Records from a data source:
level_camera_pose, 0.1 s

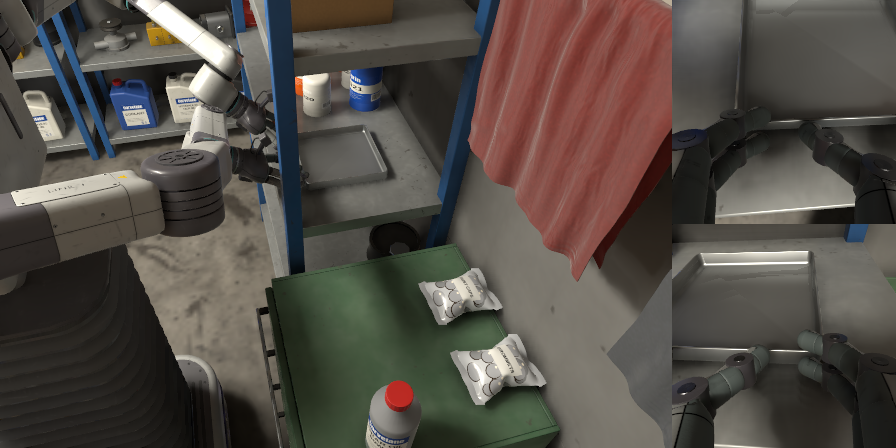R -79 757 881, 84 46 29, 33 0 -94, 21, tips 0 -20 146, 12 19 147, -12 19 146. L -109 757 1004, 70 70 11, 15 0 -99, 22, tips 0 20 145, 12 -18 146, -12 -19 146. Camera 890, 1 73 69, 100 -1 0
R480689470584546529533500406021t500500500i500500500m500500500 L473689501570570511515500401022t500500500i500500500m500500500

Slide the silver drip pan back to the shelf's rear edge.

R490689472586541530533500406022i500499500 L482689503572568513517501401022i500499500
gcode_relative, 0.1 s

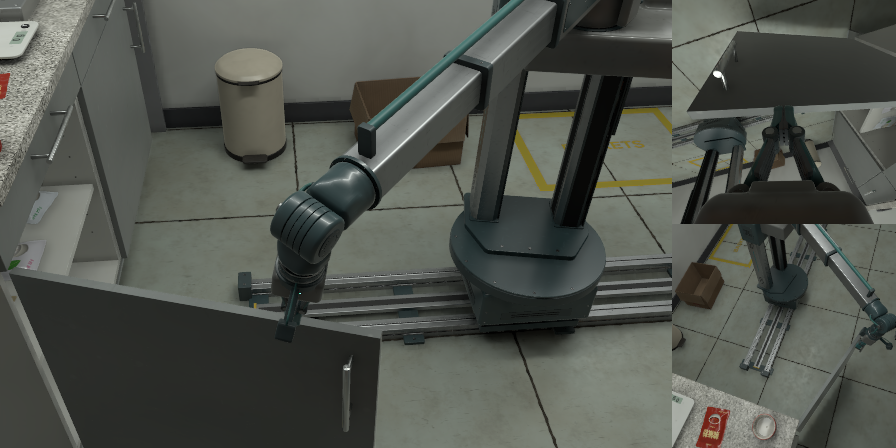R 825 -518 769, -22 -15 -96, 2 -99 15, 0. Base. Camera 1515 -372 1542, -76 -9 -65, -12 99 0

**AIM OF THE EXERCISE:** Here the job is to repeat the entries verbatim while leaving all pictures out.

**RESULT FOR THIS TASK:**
level_camera_pose, 0.1 s

R -79 757 881, 84 46 29, 33 0 -94, 21, tips 0 -20 146, 12 19 147, -12 19 146. L -109 757 1004, 70 70 11, 15 0 -99, 22, tips 0 20 145, 12 -18 146, -12 -19 146. Camera 890, 1 73 69, 100 -1 0
R480689470584546529533500406021t500500500i500500500m500500500 L473689501570570511515500401022t500500500i500500500m500500500

Slide the silver drip pan back to the shelf's rear edge.

R490689472586541530533500406022i500499500 L482689503572568513517501401022i500499500
gcode_relative, 0.1 s

R 825 -518 769, -22 -15 -96, 2 -99 15, 0. Base. Camera 1515 -372 1542, -76 -9 -65, -12 99 0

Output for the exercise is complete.